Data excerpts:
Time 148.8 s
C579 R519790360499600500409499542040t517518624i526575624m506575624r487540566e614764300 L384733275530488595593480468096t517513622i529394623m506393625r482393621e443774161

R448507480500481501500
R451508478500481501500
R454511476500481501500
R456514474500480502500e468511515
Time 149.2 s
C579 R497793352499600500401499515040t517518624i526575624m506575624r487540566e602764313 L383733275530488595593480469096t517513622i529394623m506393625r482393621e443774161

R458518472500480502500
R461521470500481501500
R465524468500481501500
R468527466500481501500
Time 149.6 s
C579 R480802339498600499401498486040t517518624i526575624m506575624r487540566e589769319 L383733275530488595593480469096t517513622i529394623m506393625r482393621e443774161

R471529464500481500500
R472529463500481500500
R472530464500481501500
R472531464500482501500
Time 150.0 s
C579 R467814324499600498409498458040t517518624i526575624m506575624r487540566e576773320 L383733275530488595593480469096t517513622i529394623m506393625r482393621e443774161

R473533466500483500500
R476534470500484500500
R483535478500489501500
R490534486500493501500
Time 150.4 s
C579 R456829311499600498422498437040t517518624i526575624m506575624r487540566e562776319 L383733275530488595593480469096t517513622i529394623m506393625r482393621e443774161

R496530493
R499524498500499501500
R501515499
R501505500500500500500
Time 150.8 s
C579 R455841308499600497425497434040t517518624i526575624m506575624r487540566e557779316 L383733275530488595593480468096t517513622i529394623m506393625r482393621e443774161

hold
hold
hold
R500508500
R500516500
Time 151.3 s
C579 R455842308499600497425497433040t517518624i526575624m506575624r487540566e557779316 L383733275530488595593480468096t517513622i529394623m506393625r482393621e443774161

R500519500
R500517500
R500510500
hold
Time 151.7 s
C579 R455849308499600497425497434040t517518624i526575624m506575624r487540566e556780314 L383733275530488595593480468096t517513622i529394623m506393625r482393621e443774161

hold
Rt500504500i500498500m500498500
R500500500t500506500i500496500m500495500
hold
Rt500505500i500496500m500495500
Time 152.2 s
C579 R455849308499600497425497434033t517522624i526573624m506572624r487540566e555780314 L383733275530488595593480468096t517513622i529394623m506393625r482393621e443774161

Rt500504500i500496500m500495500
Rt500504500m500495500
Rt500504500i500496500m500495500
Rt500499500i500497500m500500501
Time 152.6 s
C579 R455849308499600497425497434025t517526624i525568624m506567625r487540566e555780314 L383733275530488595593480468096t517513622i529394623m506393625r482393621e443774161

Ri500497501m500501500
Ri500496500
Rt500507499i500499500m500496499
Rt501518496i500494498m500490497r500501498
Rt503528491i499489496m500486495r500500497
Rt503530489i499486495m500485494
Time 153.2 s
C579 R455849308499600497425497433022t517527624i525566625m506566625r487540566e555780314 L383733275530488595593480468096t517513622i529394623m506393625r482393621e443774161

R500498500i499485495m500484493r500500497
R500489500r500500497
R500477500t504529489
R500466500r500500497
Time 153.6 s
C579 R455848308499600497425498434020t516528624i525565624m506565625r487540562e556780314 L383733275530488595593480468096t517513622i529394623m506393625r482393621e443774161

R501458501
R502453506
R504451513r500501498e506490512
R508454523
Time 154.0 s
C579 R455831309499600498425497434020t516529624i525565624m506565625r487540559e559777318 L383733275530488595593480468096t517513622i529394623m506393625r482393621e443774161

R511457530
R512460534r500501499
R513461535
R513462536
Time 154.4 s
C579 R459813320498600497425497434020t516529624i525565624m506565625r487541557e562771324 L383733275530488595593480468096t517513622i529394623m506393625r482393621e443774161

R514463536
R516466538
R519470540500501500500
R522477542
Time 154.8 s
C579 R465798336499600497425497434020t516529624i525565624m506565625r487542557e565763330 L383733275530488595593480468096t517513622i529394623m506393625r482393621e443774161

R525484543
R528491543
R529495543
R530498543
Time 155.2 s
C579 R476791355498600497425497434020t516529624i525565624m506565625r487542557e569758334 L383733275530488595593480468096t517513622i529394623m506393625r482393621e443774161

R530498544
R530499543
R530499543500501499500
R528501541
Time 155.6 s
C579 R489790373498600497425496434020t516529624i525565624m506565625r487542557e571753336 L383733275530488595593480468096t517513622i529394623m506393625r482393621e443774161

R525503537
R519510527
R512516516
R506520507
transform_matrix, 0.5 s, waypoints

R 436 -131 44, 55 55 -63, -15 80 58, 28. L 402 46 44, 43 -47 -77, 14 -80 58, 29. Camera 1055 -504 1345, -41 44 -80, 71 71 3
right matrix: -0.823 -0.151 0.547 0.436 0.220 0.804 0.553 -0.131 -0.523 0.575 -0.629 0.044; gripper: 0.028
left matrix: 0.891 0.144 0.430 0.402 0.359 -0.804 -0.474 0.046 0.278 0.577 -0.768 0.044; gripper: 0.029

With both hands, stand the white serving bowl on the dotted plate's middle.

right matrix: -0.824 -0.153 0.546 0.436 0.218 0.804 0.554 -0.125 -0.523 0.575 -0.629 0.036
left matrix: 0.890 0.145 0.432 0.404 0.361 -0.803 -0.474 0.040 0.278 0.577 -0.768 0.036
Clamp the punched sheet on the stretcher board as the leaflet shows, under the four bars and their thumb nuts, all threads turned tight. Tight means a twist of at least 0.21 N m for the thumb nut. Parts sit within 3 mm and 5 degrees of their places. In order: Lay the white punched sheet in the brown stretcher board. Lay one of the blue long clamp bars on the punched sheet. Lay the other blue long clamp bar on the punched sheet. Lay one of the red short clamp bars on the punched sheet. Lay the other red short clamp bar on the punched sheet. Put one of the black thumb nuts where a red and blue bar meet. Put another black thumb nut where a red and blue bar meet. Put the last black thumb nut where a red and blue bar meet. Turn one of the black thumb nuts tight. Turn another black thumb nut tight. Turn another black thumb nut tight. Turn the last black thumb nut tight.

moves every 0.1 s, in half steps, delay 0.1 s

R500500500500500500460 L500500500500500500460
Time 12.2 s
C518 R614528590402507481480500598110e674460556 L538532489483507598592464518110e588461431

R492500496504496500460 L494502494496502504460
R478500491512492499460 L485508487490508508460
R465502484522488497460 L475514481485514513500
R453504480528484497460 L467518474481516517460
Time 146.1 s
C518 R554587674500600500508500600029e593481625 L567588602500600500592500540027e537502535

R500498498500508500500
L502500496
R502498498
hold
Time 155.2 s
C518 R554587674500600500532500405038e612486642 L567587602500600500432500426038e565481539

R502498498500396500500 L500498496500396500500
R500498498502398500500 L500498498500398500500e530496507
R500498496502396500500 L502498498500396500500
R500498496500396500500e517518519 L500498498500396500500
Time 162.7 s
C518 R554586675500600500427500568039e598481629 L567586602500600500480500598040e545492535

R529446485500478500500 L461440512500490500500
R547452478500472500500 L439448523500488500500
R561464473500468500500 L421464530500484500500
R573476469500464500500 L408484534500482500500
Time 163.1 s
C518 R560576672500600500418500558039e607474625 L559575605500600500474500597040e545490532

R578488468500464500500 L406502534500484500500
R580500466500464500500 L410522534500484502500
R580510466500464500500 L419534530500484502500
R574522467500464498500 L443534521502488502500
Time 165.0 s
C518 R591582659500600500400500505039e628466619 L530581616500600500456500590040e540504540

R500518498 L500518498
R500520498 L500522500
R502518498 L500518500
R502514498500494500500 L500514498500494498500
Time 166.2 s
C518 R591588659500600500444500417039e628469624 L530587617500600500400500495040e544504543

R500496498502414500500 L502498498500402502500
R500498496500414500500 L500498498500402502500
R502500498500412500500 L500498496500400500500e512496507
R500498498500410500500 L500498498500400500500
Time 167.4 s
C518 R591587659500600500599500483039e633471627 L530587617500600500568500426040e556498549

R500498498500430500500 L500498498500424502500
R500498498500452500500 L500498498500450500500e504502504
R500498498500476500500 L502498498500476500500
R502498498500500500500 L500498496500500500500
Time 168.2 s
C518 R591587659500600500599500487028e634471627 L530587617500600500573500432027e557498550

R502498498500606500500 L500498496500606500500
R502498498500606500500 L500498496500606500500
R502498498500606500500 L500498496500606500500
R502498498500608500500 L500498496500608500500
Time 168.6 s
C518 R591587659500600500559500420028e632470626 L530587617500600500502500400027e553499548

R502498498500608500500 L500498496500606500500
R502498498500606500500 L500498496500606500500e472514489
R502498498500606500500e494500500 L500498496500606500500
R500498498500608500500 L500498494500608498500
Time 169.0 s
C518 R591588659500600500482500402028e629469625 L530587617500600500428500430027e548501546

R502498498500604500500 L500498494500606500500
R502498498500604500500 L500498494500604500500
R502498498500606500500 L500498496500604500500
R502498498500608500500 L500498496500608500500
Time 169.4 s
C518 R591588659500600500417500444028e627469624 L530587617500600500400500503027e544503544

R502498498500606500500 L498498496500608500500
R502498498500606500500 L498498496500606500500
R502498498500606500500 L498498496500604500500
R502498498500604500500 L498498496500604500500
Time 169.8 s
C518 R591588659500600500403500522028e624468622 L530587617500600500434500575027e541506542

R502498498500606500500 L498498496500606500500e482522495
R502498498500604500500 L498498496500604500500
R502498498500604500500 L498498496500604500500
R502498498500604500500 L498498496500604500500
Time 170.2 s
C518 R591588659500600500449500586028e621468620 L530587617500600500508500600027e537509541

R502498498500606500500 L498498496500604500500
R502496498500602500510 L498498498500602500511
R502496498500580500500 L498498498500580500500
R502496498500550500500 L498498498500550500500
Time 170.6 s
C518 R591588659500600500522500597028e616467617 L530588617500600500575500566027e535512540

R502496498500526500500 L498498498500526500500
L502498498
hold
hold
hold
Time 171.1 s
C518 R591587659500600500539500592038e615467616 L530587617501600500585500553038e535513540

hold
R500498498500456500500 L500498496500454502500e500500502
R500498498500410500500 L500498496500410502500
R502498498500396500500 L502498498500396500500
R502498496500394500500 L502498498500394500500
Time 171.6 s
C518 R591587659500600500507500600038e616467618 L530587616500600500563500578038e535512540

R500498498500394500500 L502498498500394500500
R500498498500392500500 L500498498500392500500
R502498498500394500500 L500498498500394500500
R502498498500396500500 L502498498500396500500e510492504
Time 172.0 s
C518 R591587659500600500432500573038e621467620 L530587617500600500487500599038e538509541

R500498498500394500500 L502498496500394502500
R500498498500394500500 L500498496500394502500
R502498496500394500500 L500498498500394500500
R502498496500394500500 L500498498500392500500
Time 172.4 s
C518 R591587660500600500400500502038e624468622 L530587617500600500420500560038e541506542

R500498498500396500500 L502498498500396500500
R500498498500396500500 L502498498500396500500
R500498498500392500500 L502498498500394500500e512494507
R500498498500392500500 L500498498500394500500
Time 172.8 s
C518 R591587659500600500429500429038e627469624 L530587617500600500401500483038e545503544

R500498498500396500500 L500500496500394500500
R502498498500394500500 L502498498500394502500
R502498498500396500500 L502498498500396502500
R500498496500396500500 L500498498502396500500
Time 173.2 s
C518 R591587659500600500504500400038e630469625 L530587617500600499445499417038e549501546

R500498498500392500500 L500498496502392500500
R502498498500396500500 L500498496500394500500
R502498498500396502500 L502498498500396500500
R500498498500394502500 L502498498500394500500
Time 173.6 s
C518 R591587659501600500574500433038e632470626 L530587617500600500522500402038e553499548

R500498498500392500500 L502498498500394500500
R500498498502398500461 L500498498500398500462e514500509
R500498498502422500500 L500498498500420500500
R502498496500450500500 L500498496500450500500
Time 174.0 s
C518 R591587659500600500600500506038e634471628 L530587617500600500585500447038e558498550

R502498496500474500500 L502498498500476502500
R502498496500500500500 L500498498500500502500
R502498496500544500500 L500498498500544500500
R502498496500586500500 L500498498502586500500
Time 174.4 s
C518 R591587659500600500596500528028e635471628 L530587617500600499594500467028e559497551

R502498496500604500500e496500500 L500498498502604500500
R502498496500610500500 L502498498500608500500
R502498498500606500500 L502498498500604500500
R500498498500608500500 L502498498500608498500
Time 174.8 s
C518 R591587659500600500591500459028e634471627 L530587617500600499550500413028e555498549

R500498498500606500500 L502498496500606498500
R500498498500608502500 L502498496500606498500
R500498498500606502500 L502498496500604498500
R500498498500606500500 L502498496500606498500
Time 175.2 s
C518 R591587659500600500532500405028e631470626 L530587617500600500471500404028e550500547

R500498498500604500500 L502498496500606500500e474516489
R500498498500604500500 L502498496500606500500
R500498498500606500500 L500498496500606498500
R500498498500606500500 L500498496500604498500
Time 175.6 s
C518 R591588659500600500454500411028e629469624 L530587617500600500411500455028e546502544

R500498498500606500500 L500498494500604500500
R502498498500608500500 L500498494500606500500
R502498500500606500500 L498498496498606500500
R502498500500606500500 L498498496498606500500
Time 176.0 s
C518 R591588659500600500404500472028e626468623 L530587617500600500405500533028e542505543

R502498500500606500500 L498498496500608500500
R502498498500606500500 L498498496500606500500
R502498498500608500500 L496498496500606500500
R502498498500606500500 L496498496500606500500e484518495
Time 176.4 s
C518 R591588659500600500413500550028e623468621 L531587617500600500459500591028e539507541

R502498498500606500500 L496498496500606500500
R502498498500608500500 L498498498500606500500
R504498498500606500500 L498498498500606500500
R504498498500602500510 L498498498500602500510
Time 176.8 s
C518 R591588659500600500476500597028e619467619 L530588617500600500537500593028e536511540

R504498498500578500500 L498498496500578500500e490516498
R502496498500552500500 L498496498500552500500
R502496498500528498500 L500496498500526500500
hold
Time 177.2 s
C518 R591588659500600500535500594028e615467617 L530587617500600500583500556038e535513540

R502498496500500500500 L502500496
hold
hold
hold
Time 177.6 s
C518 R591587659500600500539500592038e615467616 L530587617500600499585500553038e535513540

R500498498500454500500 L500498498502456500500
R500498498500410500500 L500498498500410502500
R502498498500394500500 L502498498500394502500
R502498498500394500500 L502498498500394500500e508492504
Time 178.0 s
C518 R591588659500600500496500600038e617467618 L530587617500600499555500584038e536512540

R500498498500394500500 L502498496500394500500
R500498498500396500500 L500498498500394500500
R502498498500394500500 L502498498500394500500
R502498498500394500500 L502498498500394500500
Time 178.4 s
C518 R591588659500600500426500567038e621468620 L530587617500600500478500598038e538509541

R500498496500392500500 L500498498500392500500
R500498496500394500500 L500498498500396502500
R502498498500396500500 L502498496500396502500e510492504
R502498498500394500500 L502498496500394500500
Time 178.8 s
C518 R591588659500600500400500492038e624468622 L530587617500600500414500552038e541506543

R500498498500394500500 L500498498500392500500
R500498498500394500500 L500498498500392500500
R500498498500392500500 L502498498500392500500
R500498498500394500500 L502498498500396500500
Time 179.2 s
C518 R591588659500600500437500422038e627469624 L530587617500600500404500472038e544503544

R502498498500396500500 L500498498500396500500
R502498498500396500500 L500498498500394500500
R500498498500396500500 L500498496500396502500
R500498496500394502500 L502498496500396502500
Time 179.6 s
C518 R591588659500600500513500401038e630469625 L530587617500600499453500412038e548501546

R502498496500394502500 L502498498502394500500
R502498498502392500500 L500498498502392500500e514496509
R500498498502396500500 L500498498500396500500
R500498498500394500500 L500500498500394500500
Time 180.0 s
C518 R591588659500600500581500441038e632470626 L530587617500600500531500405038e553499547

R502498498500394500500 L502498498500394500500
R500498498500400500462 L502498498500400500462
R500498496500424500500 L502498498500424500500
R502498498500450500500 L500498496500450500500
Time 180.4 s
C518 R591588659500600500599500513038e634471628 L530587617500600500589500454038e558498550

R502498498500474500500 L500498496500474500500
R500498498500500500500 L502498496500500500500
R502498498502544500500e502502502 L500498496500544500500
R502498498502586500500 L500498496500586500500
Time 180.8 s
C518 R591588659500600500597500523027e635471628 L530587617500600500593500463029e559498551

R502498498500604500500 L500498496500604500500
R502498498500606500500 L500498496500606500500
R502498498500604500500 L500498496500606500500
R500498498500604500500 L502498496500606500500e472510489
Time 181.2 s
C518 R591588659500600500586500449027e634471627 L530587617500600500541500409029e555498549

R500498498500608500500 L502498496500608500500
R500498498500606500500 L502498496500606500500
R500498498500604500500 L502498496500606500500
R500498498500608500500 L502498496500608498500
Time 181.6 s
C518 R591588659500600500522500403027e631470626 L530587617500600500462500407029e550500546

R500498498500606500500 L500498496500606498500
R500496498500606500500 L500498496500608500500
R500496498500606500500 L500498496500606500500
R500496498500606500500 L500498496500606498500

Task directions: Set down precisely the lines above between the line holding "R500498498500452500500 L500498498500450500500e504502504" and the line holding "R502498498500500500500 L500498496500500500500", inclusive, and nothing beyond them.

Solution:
R500498498500452500500 L500498498500450500500e504502504
R500498498500476500500 L502498498500476500500
R502498498500500500500 L500498496500500500500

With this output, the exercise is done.